Red Hat Bugzilla – Bug 1462121
[GNFS+EC] Unable to release the lock when the other client tries to acquire the lock on the same file
Last modified: 2017-07-19 13:06:26 EDT
Steps to Reproduce:
1.Create a 6 Node gluster
2.Create an EC volume 2 x (4 + 2).Enable GNFS on the volume
3.Mount the volume to 2 clients.
4.Create a file say file1 of 512 bytes from client 1
5.Now take the lock on the same file from client1
6.Try taking the lock on the same file from client2.(Lock will not be granted for client 2 because it is already held by client 1)
7.Now release the lock from client 1
[root@dhcp37-192 home]# ./a.out /mnt/disperse/file1
opened; hit Enter to lock...
locked; hit Enter to write...
locked; hit Enter to unlock...
[root@dhcp37-142 home]# ./a.out /mnt/disperse1/file1
opened; hit Enter to lock...
It unable to release the lock from file and gets hang
It should able to release the lock from client1
REVIEW: https://review.gluster.org/17556 (cluster/ec: lk shouldn't be a transaction) posted (#1) for review on release-3.11 by Pranith Kumar Karampuri (email@example.com)

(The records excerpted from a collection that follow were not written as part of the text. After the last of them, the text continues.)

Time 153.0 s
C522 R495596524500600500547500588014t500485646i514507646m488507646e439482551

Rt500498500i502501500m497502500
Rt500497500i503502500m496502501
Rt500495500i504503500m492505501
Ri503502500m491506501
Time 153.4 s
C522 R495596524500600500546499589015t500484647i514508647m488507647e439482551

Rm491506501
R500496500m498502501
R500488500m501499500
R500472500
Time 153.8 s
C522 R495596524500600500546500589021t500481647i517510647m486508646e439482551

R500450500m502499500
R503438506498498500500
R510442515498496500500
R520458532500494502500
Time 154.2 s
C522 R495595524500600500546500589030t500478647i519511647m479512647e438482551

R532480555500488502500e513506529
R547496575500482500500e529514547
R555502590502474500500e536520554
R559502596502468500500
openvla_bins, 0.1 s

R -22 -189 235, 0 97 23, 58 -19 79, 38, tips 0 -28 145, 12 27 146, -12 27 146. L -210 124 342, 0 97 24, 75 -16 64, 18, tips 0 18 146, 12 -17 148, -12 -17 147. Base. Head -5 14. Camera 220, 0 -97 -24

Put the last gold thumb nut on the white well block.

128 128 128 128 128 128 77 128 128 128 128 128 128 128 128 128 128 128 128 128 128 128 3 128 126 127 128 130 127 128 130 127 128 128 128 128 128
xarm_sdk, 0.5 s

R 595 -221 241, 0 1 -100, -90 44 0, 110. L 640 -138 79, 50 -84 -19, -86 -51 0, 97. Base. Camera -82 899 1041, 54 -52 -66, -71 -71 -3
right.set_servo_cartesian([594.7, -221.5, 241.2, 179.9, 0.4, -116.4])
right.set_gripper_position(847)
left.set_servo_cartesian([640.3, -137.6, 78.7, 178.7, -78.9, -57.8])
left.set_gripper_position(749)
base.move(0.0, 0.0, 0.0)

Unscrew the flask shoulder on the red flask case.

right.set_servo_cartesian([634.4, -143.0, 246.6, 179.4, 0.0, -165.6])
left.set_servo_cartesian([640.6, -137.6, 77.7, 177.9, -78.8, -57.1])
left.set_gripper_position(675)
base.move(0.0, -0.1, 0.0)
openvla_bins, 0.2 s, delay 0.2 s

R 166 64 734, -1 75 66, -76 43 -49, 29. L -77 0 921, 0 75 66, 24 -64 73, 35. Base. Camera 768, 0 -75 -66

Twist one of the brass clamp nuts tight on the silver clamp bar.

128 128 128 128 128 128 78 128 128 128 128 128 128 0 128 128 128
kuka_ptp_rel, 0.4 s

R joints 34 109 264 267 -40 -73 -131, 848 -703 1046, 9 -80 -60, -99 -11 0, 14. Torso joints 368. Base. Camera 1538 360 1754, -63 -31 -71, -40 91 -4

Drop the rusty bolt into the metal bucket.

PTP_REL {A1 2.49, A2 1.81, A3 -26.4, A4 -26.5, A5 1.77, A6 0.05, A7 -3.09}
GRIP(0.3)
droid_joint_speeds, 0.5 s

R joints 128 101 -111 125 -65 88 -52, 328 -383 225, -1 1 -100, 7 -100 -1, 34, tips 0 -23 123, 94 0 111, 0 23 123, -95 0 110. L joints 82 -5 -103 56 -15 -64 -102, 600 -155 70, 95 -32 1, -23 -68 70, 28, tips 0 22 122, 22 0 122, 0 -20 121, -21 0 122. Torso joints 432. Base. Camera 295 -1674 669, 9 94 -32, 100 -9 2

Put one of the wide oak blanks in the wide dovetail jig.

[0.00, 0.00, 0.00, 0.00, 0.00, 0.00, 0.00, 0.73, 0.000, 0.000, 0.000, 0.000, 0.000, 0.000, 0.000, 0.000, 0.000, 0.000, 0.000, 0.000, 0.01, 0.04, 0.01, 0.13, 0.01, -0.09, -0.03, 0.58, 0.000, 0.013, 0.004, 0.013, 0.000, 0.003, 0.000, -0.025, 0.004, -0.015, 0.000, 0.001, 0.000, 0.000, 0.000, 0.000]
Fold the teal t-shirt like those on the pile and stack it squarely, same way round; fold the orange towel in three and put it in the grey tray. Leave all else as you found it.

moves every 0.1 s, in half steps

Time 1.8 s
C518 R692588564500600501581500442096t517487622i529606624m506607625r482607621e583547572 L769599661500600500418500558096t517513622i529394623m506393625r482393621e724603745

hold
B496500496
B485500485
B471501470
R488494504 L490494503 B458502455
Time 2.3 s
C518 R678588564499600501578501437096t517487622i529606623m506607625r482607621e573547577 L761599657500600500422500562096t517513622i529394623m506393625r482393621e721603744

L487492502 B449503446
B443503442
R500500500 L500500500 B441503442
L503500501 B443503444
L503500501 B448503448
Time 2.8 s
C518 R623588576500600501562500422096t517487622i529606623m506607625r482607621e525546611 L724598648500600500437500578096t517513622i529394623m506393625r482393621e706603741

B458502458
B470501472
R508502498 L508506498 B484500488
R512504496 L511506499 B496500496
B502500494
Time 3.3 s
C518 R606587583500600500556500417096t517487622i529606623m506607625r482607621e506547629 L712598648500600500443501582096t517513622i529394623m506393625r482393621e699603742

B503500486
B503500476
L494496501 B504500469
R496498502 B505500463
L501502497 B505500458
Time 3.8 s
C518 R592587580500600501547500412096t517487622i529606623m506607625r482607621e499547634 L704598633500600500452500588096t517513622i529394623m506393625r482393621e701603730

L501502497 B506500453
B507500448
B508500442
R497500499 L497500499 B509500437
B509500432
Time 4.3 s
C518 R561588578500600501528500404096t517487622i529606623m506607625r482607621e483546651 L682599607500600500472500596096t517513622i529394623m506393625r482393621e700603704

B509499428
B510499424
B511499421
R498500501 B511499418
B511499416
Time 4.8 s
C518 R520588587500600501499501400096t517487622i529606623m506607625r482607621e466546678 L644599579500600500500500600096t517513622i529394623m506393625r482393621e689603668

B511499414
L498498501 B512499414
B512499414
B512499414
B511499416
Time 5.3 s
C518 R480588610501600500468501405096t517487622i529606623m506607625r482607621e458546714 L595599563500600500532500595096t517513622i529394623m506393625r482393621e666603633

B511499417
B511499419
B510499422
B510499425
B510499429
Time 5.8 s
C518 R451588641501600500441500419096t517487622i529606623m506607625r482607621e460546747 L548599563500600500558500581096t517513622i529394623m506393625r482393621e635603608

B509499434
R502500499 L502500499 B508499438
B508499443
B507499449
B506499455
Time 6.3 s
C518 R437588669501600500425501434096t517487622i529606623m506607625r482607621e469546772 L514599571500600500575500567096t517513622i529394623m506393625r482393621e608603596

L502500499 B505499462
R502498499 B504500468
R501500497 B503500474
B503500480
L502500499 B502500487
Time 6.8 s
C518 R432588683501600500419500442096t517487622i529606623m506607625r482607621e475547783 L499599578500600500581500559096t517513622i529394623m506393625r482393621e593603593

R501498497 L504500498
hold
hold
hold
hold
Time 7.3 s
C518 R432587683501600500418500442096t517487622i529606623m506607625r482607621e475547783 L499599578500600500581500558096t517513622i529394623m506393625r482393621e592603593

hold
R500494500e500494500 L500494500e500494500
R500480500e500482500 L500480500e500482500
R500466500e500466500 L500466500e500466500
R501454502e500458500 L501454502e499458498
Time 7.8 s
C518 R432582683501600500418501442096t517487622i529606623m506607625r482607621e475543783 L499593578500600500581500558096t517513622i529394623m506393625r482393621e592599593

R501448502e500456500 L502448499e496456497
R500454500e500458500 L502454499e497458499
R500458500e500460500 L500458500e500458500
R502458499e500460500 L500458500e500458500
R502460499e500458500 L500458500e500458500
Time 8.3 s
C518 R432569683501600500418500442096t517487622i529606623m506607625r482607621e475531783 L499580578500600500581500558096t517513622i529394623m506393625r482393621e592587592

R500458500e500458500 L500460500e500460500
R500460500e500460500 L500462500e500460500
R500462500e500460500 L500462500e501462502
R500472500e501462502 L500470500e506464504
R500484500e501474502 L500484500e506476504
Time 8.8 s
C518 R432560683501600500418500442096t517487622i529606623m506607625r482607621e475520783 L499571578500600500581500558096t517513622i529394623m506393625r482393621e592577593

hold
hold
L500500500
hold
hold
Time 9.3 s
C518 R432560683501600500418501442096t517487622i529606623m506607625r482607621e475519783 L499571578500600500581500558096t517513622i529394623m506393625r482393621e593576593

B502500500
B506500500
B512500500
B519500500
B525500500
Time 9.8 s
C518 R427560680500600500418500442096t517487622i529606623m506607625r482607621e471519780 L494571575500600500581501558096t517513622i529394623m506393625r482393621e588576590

COMMIT: https://review.gluster.org/17556 committed in release-3.11 by Shyamsundar Ranganathan (firstname.lastname@example.org)
Author: Pranith Kumar K <email@example.com>
Date: Tue Jun 13 23:35:40 2017 +0530
cluster/ec: lk shouldn't be a transaction
When application sends a blocking lock, the lk fop actually waits under
inodelk. This can lead to a dead-lock.
1) Let's say app-1 takes exculsive-fcntl-lock on the file
2) app-2 attempts an exclusive-fcntl-lock on the file which goes to blocking
stage note: app-2 is blocked inside transaction which holds an inode-lock
3) app-1 tries to perform write which needs inode-lock so it gets blocked on
app-2 to unlock inodelk and app-2 is blocked on app-1 to unlock fcntl-lock
Correct way to fix this issue and make fcntl locks perform well would be to
2-phase locking for fcntl lock:
1) Implement a try-lock phase where locks xlator will not merge lk call with
existing calls until a commit-lock phase.
2) If in try-lock phase we get quorum number of success without any EAGAIN
error, then send a commit-lock which will merge locks.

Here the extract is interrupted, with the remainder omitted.